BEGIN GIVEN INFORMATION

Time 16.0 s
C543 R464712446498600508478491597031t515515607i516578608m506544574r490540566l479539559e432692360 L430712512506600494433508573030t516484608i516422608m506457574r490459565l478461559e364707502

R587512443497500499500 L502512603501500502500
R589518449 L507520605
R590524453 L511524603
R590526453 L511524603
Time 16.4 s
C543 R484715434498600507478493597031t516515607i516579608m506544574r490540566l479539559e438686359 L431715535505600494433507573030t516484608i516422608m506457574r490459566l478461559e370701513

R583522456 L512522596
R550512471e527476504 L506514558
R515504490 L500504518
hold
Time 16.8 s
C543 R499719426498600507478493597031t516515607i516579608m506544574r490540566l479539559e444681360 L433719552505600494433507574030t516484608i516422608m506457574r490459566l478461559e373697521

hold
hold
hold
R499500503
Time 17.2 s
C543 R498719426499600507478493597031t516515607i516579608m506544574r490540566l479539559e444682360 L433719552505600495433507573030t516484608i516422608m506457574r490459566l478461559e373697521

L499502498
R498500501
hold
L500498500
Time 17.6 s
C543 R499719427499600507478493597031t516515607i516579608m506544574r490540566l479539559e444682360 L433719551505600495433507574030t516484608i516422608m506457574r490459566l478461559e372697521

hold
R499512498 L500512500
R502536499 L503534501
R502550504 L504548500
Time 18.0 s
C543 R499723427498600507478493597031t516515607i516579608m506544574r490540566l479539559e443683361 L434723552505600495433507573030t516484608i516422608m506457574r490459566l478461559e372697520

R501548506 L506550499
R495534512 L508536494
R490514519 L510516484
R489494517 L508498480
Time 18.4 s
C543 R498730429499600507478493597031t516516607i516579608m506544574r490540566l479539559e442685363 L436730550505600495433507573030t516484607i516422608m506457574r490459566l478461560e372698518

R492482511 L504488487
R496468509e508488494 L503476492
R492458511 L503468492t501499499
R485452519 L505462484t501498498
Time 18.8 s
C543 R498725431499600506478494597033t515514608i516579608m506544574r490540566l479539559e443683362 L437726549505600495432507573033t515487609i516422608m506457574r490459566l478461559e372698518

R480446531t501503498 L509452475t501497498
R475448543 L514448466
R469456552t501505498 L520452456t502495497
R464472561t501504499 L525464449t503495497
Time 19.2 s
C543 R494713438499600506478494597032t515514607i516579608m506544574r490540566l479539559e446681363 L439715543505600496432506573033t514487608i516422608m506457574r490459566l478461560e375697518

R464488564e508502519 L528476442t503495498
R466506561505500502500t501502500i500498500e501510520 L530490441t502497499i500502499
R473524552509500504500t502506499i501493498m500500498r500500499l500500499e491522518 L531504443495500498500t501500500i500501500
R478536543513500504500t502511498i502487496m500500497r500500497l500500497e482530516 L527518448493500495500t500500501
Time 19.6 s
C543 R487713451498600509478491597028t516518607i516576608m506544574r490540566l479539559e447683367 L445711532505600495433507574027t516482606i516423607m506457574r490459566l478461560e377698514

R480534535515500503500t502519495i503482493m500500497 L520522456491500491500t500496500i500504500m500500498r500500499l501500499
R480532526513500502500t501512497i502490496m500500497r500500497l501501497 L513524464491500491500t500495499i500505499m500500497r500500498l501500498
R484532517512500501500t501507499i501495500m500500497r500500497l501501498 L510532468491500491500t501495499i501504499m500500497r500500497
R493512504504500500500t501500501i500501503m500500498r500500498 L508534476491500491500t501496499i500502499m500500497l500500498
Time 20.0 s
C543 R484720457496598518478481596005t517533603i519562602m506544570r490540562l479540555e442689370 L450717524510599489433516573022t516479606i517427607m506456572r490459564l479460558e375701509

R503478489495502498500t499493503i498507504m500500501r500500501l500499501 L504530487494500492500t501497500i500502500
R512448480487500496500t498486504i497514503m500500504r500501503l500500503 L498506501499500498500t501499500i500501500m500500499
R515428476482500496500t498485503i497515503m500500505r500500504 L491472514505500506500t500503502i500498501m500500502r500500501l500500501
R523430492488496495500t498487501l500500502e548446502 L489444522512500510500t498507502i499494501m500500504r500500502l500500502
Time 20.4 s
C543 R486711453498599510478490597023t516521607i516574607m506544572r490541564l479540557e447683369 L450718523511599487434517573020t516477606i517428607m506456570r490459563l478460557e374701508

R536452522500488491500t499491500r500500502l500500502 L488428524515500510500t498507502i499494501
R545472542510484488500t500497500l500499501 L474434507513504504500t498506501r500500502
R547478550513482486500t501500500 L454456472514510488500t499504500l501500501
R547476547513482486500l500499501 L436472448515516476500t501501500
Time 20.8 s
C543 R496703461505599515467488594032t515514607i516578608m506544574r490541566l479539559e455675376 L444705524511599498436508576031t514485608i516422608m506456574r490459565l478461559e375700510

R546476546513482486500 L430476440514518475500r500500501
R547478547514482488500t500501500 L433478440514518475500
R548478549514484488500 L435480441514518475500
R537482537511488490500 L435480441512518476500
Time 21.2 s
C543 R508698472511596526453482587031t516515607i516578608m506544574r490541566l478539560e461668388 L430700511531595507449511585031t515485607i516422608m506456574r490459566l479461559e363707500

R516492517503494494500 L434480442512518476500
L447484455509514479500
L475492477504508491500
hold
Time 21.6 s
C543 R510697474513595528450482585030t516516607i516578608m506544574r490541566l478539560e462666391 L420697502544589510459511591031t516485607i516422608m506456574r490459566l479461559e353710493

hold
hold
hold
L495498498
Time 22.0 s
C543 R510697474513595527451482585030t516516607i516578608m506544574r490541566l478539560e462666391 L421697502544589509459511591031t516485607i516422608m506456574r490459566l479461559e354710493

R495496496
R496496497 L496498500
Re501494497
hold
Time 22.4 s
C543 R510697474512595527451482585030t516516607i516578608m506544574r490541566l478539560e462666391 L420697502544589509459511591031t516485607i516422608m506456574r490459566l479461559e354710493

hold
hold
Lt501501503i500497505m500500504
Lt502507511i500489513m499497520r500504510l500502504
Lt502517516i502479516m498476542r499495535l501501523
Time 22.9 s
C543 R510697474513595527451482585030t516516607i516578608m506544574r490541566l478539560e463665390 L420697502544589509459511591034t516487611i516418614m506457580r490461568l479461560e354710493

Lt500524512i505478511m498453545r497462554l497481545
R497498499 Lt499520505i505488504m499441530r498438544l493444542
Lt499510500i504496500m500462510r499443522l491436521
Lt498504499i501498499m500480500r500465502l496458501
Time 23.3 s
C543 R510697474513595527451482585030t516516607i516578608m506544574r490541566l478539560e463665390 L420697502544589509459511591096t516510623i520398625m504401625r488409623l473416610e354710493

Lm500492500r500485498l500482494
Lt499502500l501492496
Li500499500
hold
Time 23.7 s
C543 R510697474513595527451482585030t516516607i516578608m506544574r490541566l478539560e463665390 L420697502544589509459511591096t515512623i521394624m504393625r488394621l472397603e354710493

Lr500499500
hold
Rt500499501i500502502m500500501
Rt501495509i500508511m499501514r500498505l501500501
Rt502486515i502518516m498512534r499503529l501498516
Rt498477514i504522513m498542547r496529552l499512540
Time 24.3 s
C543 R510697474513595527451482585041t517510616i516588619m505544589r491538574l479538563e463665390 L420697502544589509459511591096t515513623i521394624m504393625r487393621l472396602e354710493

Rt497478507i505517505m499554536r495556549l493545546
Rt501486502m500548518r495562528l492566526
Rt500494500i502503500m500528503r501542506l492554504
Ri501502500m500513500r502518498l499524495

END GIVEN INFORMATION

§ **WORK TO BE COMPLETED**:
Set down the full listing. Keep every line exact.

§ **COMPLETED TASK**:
Time 16.0 s
C543 R464712446498600508478491597031t515515607i516578608m506544574r490540566l479539559e432692360 L430712512506600494433508573030t516484608i516422608m506457574r490459565l478461559e364707502

R587512443497500499500 L502512603501500502500
R589518449 L507520605
R590524453 L511524603
R590526453 L511524603
Time 16.4 s
C543 R484715434498600507478493597031t516515607i516579608m506544574r490540566l479539559e438686359 L431715535505600494433507573030t516484608i516422608m506457574r490459566l478461559e370701513

R583522456 L512522596
R550512471e527476504 L506514558
R515504490 L500504518
hold
Time 16.8 s
C543 R499719426498600507478493597031t516515607i516579608m506544574r490540566l479539559e444681360 L433719552505600494433507574030t516484608i516422608m506457574r490459566l478461559e373697521

hold
hold
hold
R499500503
Time 17.2 s
C543 R498719426499600507478493597031t516515607i516579608m506544574r490540566l479539559e444682360 L433719552505600495433507573030t516484608i516422608m506457574r490459566l478461559e373697521

L499502498
R498500501
hold
L500498500
Time 17.6 s
C543 R499719427499600507478493597031t516515607i516579608m506544574r490540566l479539559e444682360 L433719551505600495433507574030t516484608i516422608m506457574r490459566l478461559e372697521

hold
R499512498 L500512500
R502536499 L503534501
R502550504 L504548500
Time 18.0 s
C543 R499723427498600507478493597031t516515607i516579608m506544574r490540566l479539559e443683361 L434723552505600495433507573030t516484608i516422608m506457574r490459566l478461559e372697520

R501548506 L506550499
R495534512 L508536494
R490514519 L510516484
R489494517 L508498480
Time 18.4 s
C543 R498730429499600507478493597031t516516607i516579608m506544574r490540566l479539559e442685363 L436730550505600495433507573030t516484607i516422608m506457574r490459566l478461560e372698518

R492482511 L504488487
R496468509e508488494 L503476492
R492458511 L503468492t501499499
R485452519 L505462484t501498498
Time 18.8 s
C543 R498725431499600506478494597033t515514608i516579608m506544574r490540566l479539559e443683362 L437726549505600495432507573033t515487609i516422608m506457574r490459566l478461559e372698518

R480446531t501503498 L509452475t501497498
R475448543 L514448466
R469456552t501505498 L520452456t502495497
R464472561t501504499 L525464449t503495497
Time 19.2 s
C543 R494713438499600506478494597032t515514607i516579608m506544574r490540566l479539559e446681363 L439715543505600496432506573033t514487608i516422608m506457574r490459566l478461560e375697518

R464488564e508502519 L528476442t503495498
R466506561505500502500t501502500i500498500e501510520 L530490441t502497499i500502499
R473524552509500504500t502506499i501493498m500500498r500500499l500500499e491522518 L531504443495500498500t501500500i500501500
R478536543513500504500t502511498i502487496m500500497r500500497l500500497e482530516 L527518448493500495500t500500501
Time 19.6 s
C543 R487713451498600509478491597028t516518607i516576608m506544574r490540566l479539559e447683367 L445711532505600495433507574027t516482606i516423607m506457574r490459566l478461560e377698514

R480534535515500503500t502519495i503482493m500500497 L520522456491500491500t500496500i500504500m500500498r500500499l501500499
R480532526513500502500t501512497i502490496m500500497r500500497l501501497 L513524464491500491500t500495499i500505499m500500497r500500498l501500498
R484532517512500501500t501507499i501495500m500500497r500500497l501501498 L510532468491500491500t501495499i501504499m500500497r500500497
R493512504504500500500t501500501i500501503m500500498r500500498 L508534476491500491500t501496499i500502499m500500497l500500498
Time 20.0 s
C543 R484720457496598518478481596005t517533603i519562602m506544570r490540562l479540555e442689370 L450717524510599489433516573022t516479606i517427607m506456572r490459564l479460558e375701509

R503478489495502498500t499493503i498507504m500500501r500500501l500499501 L504530487494500492500t501497500i500502500
R512448480487500496500t498486504i497514503m500500504r500501503l500500503 L498506501499500498500t501499500i500501500m500500499
R515428476482500496500t498485503i497515503m500500505r500500504 L491472514505500506500t500503502i500498501m500500502r500500501l500500501
R523430492488496495500t498487501l500500502e548446502 L489444522512500510500t498507502i499494501m500500504r500500502l500500502
Time 20.4 s
C543 R486711453498599510478490597023t516521607i516574607m506544572r490541564l479540557e447683369 L450718523511599487434517573020t516477606i517428607m506456570r490459563l478460557e374701508

R536452522500488491500t499491500r500500502l500500502 L488428524515500510500t498507502i499494501
R545472542510484488500t500497500l500499501 L474434507513504504500t498506501r500500502
R547478550513482486500t501500500 L454456472514510488500t499504500l501500501
R547476547513482486500l500499501 L436472448515516476500t501501500
Time 20.8 s
C543 R496703461505599515467488594032t515514607i516578608m506544574r490541566l479539559e455675376 L444705524511599498436508576031t514485608i516422608m506456574r490459565l478461559e375700510

R546476546513482486500 L430476440514518475500r500500501
R547478547514482488500t500501500 L433478440514518475500
R548478549514484488500 L435480441514518475500
R537482537511488490500 L435480441512518476500
Time 21.2 s
C543 R508698472511596526453482587031t516515607i516578608m506544574r490541566l478539560e461668388 L430700511531595507449511585031t515485607i516422608m506456574r490459566l479461559e363707500

R516492517503494494500 L434480442512518476500
L447484455509514479500
L475492477504508491500
hold
Time 21.6 s
C543 R510697474513595528450482585030t516516607i516578608m506544574r490541566l478539560e462666391 L420697502544589510459511591031t516485607i516422608m506456574r490459566l479461559e353710493

hold
hold
hold
L495498498
Time 22.0 s
C543 R510697474513595527451482585030t516516607i516578608m506544574r490541566l478539560e462666391 L421697502544589509459511591031t516485607i516422608m506456574r490459566l479461559e354710493

R495496496
R496496497 L496498500
Re501494497
hold
Time 22.4 s
C543 R510697474512595527451482585030t516516607i516578608m506544574r490541566l478539560e462666391 L420697502544589509459511591031t516485607i516422608m506456574r490459566l479461559e354710493

hold
hold
Lt501501503i500497505m500500504
Lt502507511i500489513m499497520r500504510l500502504
Lt502517516i502479516m498476542r499495535l501501523
Time 22.9 s
C543 R510697474513595527451482585030t516516607i516578608m506544574r490541566l478539560e463665390 L420697502544589509459511591034t516487611i516418614m506457580r490461568l479461560e354710493

Lt500524512i505478511m498453545r497462554l497481545
R497498499 Lt499520505i505488504m499441530r498438544l493444542
Lt499510500i504496500m500462510r499443522l491436521
Lt498504499i501498499m500480500r500465502l496458501
Time 23.3 s
C543 R510697474513595527451482585030t516516607i516578608m506544574r490541566l478539560e463665390 L420697502544589509459511591096t516510623i520398625m504401625r488409623l473416610e354710493

Lm500492500r500485498l500482494
Lt499502500l501492496
Li500499500
hold
Time 23.7 s
C543 R510697474513595527451482585030t516516607i516578608m506544574r490541566l478539560e463665390 L420697502544589509459511591096t515512623i521394624m504393625r488394621l472397603e354710493

Lr500499500
hold
Rt500499501i500502502m500500501
Rt501495509i500508511m499501514r500498505l501500501
Rt502486515i502518516m498512534r499503529l501498516
Rt498477514i504522513m498542547r496529552l499512540
Time 24.3 s
C543 R510697474513595527451482585041t517510616i516588619m505544589r491538574l479538563e463665390 L420697502544589509459511591096t515513623i521394624m504393625r487393621l472396602e354710493

Rt497478507i505517505m499554536r495556549l493545546
Rt501486502m500548518r495562528l492566526
Rt500494500i502503500m500528503r501542506l492554504
Ri501502500m500513500r502518498l499524495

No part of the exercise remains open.